We depend on our intellectual property, and we may face intellectual property infringement claims that could be time-consuming and costly to defend and could result in the loss of significant rights.


From time to time, we, our respective customers, or our third parties with whom we work may receive letters, including letters from other third parties, and may become subject to lawsuits with such third parties alleging infringement of their patents. Additionally, we are required by contract to indemnify some of our customers and our third-party intellectual property providers for certain costs and damages of patent infringement in circumstances where our products are a factor creating the customer’s or these third-party providers’ infringement liability. This practice may subject us to significant indemnification claims by our customers and our third-party providers. We cannot assure investors that indemnification claims will not be made or that these claims will not harm our business, operating results or financial condition.
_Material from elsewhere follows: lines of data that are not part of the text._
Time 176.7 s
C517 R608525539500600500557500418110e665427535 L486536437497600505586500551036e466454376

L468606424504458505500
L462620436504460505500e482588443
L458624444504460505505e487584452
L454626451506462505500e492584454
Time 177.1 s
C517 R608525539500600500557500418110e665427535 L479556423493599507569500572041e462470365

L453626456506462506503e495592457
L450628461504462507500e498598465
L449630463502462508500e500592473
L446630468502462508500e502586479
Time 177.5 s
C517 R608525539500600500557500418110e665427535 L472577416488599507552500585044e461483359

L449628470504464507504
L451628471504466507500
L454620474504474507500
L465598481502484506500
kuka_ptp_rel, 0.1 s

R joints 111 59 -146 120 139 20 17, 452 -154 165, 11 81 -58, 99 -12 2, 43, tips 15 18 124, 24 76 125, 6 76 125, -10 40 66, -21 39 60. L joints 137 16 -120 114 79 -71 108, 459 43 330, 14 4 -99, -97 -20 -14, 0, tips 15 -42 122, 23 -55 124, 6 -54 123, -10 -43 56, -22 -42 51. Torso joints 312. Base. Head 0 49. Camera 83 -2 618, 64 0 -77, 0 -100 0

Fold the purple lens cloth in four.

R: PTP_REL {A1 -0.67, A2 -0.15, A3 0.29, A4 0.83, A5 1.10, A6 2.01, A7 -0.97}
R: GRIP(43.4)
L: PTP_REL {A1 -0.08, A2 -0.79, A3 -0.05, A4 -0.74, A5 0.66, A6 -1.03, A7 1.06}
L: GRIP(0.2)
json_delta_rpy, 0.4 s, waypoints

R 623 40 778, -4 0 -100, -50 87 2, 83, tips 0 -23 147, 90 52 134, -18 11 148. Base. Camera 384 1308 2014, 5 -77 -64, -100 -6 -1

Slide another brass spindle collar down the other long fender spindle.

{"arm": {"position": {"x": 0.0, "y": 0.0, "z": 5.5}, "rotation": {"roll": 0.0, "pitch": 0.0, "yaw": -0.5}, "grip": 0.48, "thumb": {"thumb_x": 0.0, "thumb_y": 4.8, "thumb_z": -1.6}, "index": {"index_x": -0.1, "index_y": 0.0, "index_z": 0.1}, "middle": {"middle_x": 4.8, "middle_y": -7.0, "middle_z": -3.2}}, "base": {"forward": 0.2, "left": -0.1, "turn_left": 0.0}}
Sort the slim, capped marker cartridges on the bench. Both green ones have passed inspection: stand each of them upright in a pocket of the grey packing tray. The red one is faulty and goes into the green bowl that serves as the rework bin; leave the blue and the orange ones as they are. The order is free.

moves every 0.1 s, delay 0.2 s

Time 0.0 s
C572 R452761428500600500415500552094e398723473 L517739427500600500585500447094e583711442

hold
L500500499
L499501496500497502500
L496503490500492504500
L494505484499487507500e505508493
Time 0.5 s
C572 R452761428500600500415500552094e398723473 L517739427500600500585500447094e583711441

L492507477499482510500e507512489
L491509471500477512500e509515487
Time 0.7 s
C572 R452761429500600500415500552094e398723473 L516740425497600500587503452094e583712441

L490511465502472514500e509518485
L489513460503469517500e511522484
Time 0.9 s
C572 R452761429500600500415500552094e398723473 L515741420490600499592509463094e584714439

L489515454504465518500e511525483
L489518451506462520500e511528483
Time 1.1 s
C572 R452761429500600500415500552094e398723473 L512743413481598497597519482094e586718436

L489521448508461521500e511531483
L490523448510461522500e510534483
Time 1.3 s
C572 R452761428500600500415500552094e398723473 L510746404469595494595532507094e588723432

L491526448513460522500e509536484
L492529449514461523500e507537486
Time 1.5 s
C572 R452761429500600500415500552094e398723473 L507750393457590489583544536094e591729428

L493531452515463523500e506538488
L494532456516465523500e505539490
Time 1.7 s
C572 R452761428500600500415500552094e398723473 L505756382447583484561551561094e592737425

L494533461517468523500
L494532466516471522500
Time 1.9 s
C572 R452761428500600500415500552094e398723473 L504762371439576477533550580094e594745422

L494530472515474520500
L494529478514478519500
Intellectual property litigation is very expensive and time-consuming and could divert management’s attention from our business and could have a material adverse effect on our business, operating results or financial condition. If there is a successful claim of infringement against us, our customers or our third-party intellectual property providers, we may be required to pay substantial damages to the party claiming infringement, stop selling products or using technology that contains the allegedly infringing intellectual property, or enter into royalty or license agreements that may not be available on acceptable terms, if at all. Parties making infringement claims may also be able to bring an action before the International Trade Commission that could result in an order stopping the importation into the United States of our solar products. Any of these judgments could materially damage our business. We may have to develop non-infringing technology, and our failure in doing so or in obtaining licenses to the proprietary rights on a timely basis could have a material adverse effect on our business.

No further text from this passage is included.